Heart transplantation is the only hope for children with end stage heart disease. Eventually cardiac deterioration occurs and leads to death or re-transplantation. Our understanding of the pathophysiology of cardiac dysfunction in these children is incomplete. The time course of the dysfunction process either in the RV and/or the LV, systole or diastole has never been studied in children. No meaningful TSI quantitation has ever been performed in a large pediatric OHT patient population. The long-term goal of this study will be the detection of functional myocardial changes associated with known stages post heart transplantation using TDI and TSI. These achievements impact the survival and quality of life of children after cardiac transplantation.

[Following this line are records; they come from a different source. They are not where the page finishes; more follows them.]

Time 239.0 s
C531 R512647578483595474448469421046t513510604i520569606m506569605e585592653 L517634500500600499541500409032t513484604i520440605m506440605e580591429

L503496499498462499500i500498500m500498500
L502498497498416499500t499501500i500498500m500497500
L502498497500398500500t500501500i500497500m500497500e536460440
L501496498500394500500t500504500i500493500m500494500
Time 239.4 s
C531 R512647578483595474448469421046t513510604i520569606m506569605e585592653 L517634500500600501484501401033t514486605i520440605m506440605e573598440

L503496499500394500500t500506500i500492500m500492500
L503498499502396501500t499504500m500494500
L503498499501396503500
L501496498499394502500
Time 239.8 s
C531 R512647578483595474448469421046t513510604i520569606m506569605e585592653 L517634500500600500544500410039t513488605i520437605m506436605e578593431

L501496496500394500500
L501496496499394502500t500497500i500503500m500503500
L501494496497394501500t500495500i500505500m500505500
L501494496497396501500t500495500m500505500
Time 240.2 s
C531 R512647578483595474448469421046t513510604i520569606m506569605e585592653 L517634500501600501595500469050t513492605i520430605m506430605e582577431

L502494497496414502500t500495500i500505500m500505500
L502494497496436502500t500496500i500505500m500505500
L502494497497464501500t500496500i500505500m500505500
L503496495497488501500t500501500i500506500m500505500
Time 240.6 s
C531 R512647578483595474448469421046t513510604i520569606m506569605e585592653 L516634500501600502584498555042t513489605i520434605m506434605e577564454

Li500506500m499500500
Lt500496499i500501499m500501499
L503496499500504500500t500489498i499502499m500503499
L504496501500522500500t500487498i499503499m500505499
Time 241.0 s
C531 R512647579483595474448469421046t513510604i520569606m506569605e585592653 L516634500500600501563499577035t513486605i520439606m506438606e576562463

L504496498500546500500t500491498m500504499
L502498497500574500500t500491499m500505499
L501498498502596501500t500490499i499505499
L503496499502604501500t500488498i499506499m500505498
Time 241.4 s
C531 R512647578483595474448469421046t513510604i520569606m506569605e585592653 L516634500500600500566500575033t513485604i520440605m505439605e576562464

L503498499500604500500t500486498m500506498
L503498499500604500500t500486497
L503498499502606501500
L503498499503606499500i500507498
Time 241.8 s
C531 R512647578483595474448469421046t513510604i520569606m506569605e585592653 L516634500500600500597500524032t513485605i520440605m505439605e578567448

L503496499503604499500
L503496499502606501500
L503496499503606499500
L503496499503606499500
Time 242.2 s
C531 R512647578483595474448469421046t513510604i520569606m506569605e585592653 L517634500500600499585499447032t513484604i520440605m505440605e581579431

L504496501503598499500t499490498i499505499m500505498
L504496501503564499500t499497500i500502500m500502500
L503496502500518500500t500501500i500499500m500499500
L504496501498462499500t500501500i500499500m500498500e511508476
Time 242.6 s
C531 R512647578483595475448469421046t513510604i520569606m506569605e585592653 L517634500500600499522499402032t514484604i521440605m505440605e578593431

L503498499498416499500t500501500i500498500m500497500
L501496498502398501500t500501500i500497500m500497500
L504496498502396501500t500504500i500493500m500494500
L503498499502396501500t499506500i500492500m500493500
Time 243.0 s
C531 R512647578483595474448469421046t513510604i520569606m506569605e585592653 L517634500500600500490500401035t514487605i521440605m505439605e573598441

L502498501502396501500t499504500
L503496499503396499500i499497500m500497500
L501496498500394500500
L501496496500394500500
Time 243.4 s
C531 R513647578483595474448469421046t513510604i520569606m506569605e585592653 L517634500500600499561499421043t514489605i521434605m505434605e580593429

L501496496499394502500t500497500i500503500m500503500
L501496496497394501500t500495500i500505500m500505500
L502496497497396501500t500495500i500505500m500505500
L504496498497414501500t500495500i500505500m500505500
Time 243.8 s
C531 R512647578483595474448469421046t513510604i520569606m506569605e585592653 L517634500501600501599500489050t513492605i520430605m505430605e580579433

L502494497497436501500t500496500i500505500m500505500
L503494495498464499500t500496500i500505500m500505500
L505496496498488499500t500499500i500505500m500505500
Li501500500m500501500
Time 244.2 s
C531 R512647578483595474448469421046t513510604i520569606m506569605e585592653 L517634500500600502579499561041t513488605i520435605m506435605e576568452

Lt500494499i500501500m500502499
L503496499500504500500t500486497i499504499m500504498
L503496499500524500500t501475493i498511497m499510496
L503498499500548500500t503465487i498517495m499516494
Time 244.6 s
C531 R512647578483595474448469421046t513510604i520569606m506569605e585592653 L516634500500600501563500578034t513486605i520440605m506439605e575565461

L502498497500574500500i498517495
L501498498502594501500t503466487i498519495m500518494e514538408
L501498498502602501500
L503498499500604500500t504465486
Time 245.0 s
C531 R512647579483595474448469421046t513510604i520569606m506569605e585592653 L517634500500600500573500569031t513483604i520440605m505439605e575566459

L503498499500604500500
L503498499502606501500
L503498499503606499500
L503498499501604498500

Research Design and Methods
All subjects who are treated in the transplant clinic will be approached for possible participation into the study. These patients will include newly transplanted (OHT) patients as well as patients who underwent OHT prior to the enrollment year. The following procedures will occur at each study visit:
Echocardiographic assessment Standard 2-dimensional, M-mode, and Doppler or 3-dimensional echocardiography evaluation will be performed. We will assess cardiac function using left ventricular shortening (SF) and ejection fractions (EF). The EF will be calculated using both M-Mode and by Simpson’s rule. We will also perform tissue synchronization imaging (TSI) and tissue Doppler imaging (TDI) using the GE Vivid 7 echocardiographic system. Both TSI and TDI will assist investigators in assessing mechanical synchrony. In newly transplanted patients, these echocardiographic assessments will occur during the first 5 days to serially measure ventricular synchrony during the acute post-operative period. For older transplant patients and for new transplant patients greater than five days out from transplantation, echocardiographic studies will occur at all follow-up clinic visits as determined by physician preference.
Clinical assessment Clinical evaluation will be performed during all follow-up visits in order to track unrecognized complications or adverse events. As is standard, all patients undergoing transplantation follow-up will have an electrocardiogram (EKG) performed to assess rhythm.